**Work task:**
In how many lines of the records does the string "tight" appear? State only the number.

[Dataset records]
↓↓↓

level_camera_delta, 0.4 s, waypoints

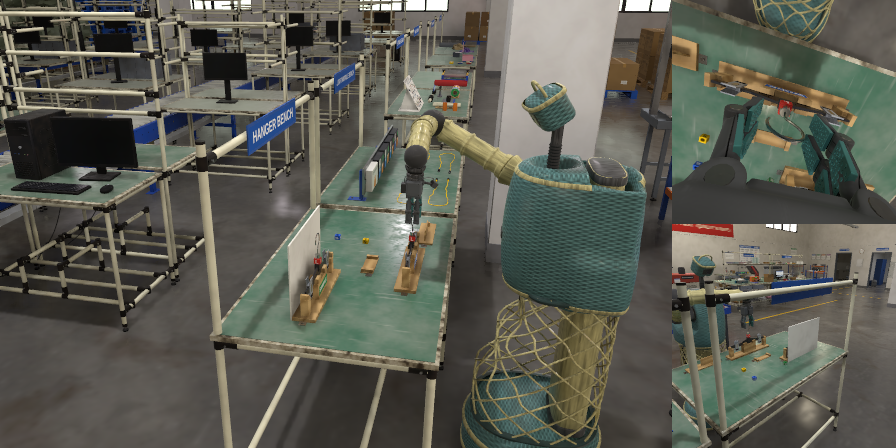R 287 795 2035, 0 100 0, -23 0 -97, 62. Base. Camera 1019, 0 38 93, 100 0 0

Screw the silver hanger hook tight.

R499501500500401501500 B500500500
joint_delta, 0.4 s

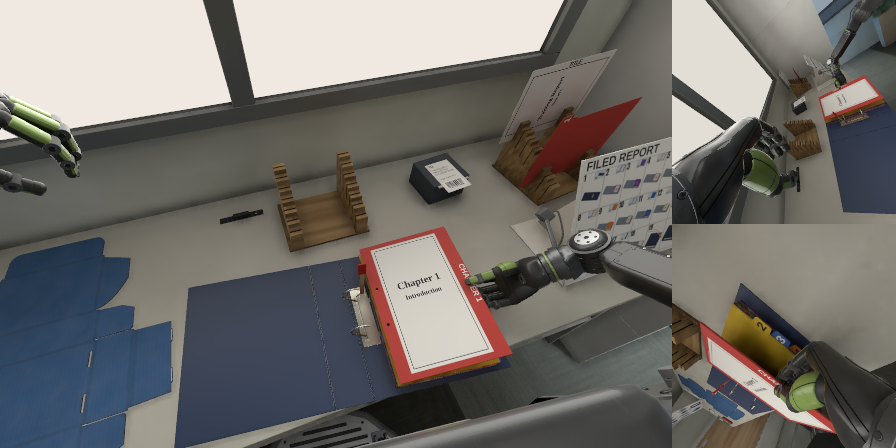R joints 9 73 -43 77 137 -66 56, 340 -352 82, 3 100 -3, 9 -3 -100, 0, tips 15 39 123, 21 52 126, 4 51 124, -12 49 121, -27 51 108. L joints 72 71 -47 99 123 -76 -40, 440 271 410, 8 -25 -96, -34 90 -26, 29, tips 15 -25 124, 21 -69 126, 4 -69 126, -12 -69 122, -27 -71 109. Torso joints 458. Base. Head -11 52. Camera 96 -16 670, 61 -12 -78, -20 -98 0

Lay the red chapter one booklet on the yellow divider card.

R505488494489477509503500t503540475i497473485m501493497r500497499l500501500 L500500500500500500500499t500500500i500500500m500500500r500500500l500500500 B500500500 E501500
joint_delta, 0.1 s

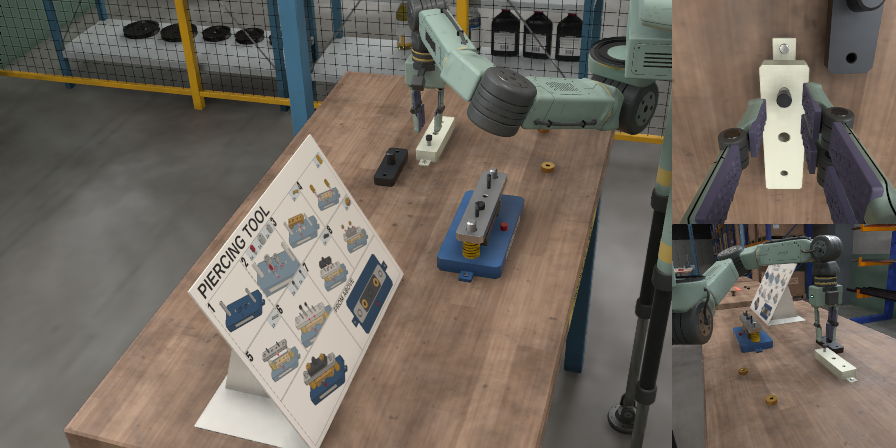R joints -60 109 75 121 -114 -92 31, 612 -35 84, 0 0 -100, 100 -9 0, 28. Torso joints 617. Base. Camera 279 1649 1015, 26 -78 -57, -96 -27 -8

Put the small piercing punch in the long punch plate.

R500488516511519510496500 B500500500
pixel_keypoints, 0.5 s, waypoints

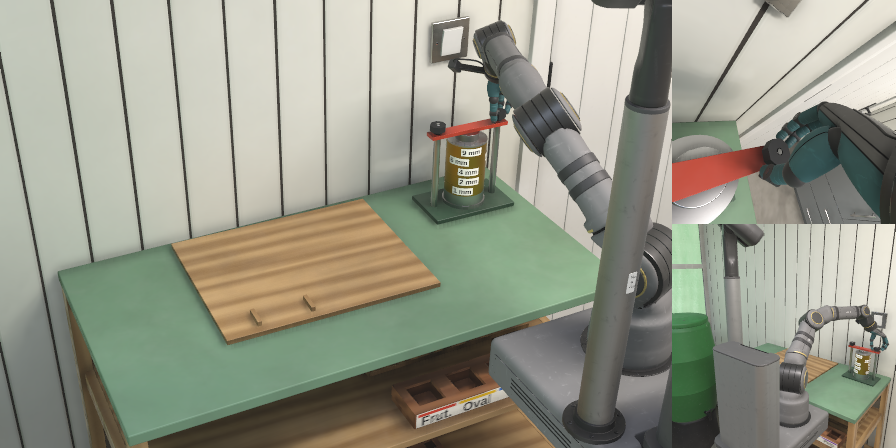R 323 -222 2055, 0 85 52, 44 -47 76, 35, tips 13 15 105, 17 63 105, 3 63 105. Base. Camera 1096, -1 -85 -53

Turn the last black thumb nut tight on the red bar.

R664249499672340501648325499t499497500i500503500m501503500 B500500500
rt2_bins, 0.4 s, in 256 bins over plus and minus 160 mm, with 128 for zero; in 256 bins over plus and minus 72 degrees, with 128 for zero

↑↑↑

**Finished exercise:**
2